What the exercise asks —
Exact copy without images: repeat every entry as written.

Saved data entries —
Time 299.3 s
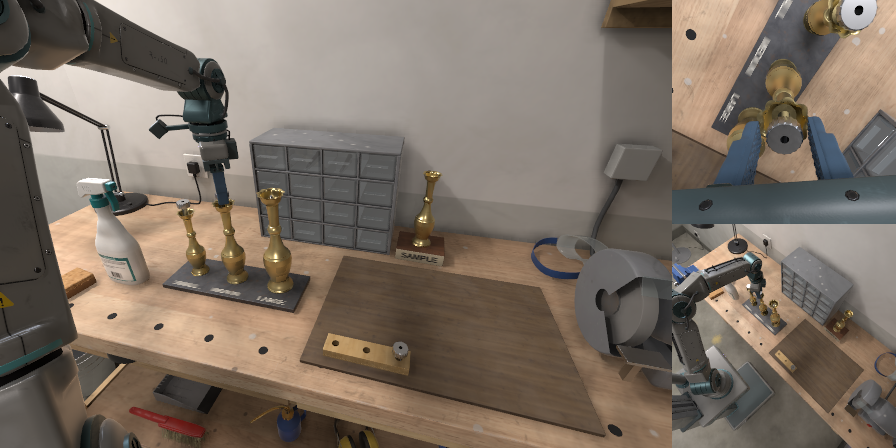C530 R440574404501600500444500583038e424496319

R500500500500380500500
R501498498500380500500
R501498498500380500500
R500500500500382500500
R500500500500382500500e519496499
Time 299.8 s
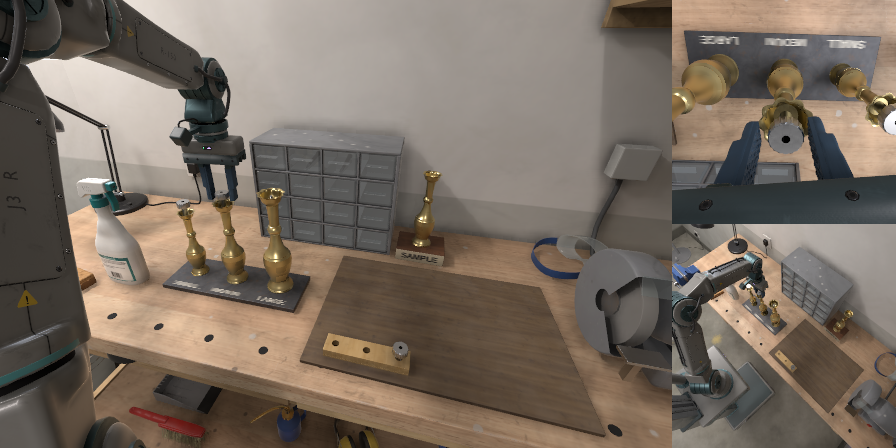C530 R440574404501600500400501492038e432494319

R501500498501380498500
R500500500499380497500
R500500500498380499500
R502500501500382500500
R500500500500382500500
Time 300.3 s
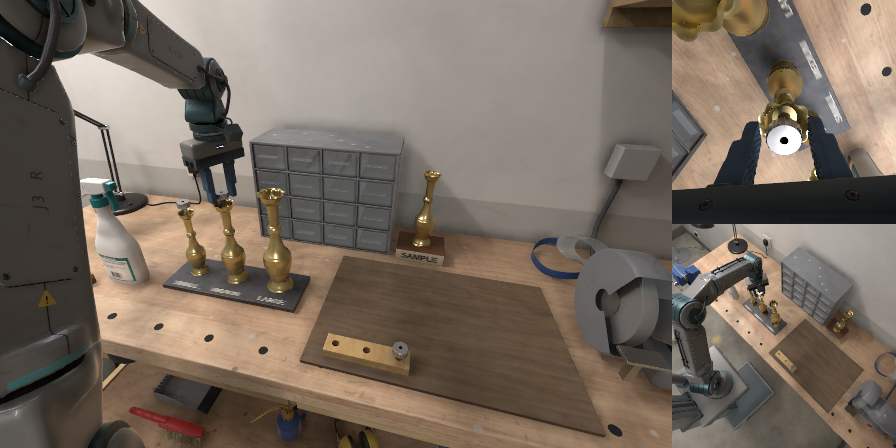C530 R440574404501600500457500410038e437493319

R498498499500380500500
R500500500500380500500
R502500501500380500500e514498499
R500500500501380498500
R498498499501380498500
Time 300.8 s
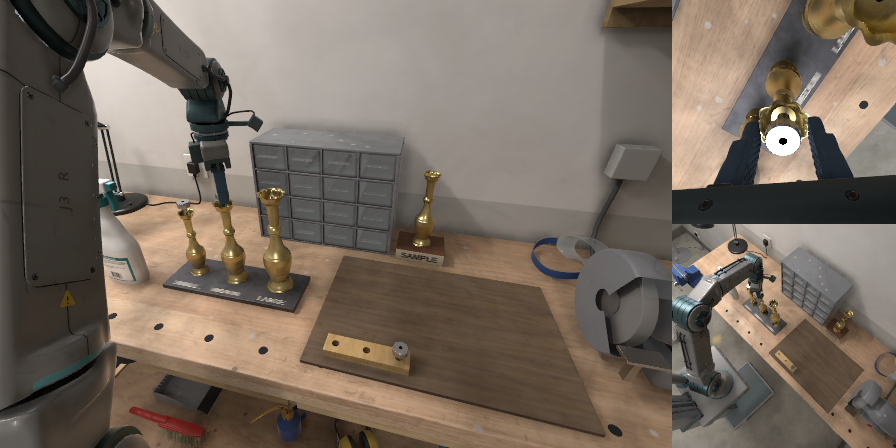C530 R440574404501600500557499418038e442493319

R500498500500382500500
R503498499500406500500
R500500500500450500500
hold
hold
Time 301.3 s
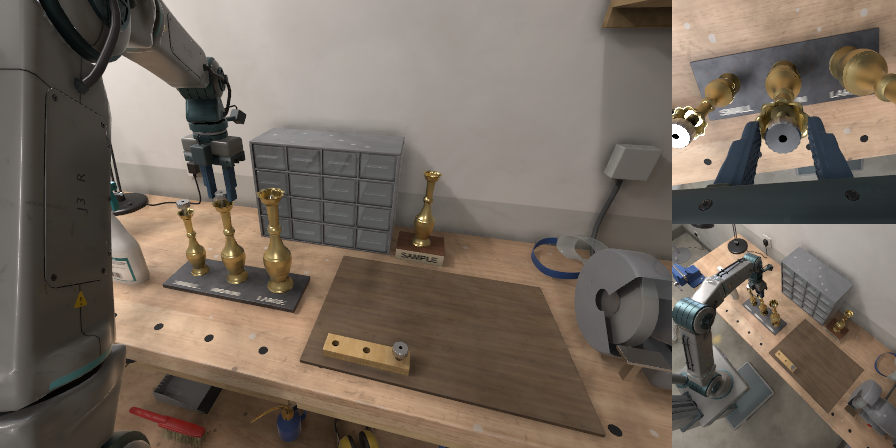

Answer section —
Time 299.3 s
C530 R440574404501600500444500583038e424496319

R500500500500380500500
R501498498500380500500
R501498498500380500500
R500500500500382500500
R500500500500382500500e519496499
Time 299.8 s
C530 R440574404501600500400501492038e432494319

R501500498501380498500
R500500500499380497500
R500500500498380499500
R502500501500382500500
R500500500500382500500
Time 300.3 s
C530 R440574404501600500457500410038e437493319

R498498499500380500500
R500500500500380500500
R502500501500380500500e514498499
R500500500501380498500
R498498499501380498500
Time 300.8 s
C530 R440574404501600500557499418038e442493319

R500498500500382500500
R503498499500406500500
R500500500500450500500
hold
hold
Time 301.3 s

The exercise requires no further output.